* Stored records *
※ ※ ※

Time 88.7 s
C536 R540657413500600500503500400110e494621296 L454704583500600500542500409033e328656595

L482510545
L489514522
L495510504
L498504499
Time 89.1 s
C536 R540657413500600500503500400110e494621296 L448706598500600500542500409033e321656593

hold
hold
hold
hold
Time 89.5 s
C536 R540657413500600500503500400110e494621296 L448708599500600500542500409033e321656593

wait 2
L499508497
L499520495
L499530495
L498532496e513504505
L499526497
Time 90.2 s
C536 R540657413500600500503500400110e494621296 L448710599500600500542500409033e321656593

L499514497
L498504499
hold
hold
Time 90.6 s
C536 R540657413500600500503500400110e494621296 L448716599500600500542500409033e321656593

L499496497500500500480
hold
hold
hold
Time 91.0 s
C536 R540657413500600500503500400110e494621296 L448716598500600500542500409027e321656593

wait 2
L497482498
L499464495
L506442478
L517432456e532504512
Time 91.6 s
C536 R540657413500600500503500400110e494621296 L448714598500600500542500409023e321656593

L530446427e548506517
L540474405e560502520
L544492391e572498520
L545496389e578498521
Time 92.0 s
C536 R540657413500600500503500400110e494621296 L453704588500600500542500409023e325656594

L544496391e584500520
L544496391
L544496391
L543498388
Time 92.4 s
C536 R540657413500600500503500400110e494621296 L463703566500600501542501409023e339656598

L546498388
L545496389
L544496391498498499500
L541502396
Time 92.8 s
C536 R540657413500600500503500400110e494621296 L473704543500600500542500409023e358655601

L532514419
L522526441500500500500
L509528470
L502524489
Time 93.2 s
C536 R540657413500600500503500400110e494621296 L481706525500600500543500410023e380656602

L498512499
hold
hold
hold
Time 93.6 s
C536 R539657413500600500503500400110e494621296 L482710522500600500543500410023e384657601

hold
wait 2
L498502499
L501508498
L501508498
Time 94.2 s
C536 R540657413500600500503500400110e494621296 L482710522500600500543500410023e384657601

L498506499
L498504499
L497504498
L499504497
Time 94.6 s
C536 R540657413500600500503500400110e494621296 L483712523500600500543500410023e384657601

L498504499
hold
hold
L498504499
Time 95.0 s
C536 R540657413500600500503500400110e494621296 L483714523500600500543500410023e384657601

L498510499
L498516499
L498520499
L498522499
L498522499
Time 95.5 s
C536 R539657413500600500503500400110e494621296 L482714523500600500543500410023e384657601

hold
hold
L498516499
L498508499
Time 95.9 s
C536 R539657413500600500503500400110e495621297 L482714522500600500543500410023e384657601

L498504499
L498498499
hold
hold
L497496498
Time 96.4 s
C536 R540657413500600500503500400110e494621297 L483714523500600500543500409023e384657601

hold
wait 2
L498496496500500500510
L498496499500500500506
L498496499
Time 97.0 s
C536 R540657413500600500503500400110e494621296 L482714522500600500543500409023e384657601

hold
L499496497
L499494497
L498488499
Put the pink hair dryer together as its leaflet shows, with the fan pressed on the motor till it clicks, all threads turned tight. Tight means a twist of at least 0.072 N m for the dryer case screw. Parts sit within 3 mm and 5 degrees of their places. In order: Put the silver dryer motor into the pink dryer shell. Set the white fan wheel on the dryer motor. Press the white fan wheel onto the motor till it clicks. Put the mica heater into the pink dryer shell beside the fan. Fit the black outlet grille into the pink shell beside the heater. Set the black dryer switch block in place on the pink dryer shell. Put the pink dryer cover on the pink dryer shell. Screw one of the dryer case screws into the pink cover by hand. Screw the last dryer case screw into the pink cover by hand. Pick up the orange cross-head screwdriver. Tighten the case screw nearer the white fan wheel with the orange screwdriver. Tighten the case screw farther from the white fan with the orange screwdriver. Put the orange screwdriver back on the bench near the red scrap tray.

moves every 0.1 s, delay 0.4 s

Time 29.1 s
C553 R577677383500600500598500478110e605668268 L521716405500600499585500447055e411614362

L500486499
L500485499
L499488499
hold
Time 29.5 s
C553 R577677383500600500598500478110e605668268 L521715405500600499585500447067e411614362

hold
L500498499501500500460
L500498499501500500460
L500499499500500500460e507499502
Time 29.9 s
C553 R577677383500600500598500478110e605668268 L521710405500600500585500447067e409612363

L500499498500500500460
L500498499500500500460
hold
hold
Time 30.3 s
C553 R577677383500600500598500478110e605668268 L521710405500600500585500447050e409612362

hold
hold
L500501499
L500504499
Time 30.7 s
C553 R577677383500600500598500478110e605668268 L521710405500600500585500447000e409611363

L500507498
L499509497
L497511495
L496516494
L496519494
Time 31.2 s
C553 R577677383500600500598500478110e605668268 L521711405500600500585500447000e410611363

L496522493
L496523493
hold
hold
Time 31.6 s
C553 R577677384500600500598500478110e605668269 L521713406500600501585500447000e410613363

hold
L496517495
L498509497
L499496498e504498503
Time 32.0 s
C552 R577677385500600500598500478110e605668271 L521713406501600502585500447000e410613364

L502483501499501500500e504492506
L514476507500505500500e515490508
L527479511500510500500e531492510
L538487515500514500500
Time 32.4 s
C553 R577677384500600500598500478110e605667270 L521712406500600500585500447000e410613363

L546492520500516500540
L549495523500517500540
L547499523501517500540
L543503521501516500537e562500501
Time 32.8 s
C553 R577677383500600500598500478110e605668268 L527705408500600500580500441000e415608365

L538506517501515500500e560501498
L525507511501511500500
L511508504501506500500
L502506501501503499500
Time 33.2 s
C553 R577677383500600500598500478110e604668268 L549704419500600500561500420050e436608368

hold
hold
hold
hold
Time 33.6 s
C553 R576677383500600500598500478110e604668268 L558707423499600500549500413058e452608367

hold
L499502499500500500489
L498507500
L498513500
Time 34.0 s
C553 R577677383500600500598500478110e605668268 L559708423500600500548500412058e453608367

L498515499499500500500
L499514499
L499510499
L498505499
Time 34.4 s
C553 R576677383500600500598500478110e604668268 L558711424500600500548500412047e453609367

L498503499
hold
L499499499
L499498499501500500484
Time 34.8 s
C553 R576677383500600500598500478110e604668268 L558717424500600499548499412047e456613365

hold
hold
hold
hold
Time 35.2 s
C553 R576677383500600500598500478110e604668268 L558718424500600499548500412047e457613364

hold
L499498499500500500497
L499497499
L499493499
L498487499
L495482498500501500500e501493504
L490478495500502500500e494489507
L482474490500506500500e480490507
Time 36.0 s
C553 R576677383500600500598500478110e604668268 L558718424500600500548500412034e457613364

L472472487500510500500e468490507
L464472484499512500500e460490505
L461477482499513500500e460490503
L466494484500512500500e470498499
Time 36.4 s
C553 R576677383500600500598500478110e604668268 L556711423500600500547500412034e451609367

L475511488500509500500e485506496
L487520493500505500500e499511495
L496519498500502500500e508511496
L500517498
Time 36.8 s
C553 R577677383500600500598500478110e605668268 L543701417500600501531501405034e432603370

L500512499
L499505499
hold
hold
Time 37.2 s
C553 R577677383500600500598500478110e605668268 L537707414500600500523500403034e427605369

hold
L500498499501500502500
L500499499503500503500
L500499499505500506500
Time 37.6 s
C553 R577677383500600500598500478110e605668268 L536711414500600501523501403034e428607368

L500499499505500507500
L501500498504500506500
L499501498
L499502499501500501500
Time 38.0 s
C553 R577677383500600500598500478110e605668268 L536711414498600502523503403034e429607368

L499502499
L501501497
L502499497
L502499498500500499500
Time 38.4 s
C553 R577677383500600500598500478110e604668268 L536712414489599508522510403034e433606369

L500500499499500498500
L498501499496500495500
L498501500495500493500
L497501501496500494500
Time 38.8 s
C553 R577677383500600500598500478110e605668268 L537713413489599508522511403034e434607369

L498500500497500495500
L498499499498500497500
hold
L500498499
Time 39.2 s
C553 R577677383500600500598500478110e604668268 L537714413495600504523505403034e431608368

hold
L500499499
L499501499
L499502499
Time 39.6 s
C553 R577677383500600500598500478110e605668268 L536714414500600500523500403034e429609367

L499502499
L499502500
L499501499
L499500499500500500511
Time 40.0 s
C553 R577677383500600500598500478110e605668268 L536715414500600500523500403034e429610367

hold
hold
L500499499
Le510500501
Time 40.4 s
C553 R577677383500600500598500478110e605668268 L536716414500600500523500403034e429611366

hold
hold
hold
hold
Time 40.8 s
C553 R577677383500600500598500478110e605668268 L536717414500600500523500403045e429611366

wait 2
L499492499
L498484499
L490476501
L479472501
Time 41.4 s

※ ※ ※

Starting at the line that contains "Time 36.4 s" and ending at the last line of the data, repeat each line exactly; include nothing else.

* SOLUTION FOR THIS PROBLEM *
Time 36.4 s
C553 R576677383500600500598500478110e604668268 L556711423500600500547500412034e451609367

L475511488500509500500e485506496
L487520493500505500500e499511495
L496519498500502500500e508511496
L500517498
Time 36.8 s
C553 R577677383500600500598500478110e605668268 L543701417500600501531501405034e432603370

L500512499
L499505499
hold
hold
Time 37.2 s
C553 R577677383500600500598500478110e605668268 L537707414500600500523500403034e427605369

hold
L500498499501500502500
L500499499503500503500
L500499499505500506500
Time 37.6 s
C553 R577677383500600500598500478110e605668268 L536711414500600501523501403034e428607368

L500499499505500507500
L501500498504500506500
L499501498
L499502499501500501500
Time 38.0 s
C553 R577677383500600500598500478110e605668268 L536711414498600502523503403034e429607368

L499502499
L501501497
L502499497
L502499498500500499500
Time 38.4 s
C553 R577677383500600500598500478110e604668268 L536712414489599508522510403034e433606369

L500500499499500498500
L498501499496500495500
L498501500495500493500
L497501501496500494500
Time 38.8 s
C553 R577677383500600500598500478110e605668268 L537713413489599508522511403034e434607369

L498500500497500495500
L498499499498500497500
hold
L500498499
Time 39.2 s
C553 R577677383500600500598500478110e604668268 L537714413495600504523505403034e431608368

hold
L500499499
L499501499
L499502499
Time 39.6 s
C553 R577677383500600500598500478110e605668268 L536714414500600500523500403034e429609367

L499502499
L499502500
L499501499
L499500499500500500511
Time 40.0 s
C553 R577677383500600500598500478110e605668268 L536715414500600500523500403034e429610367

hold
hold
L500499499
Le510500501
Time 40.4 s
C553 R577677383500600500598500478110e605668268 L536716414500600500523500403034e429611366

hold
hold
hold
hold
Time 40.8 s
C553 R577677383500600500598500478110e605668268 L536717414500600500523500403045e429611366

wait 2
L499492499
L498484499
L490476501
L479472501
Time 41.4 s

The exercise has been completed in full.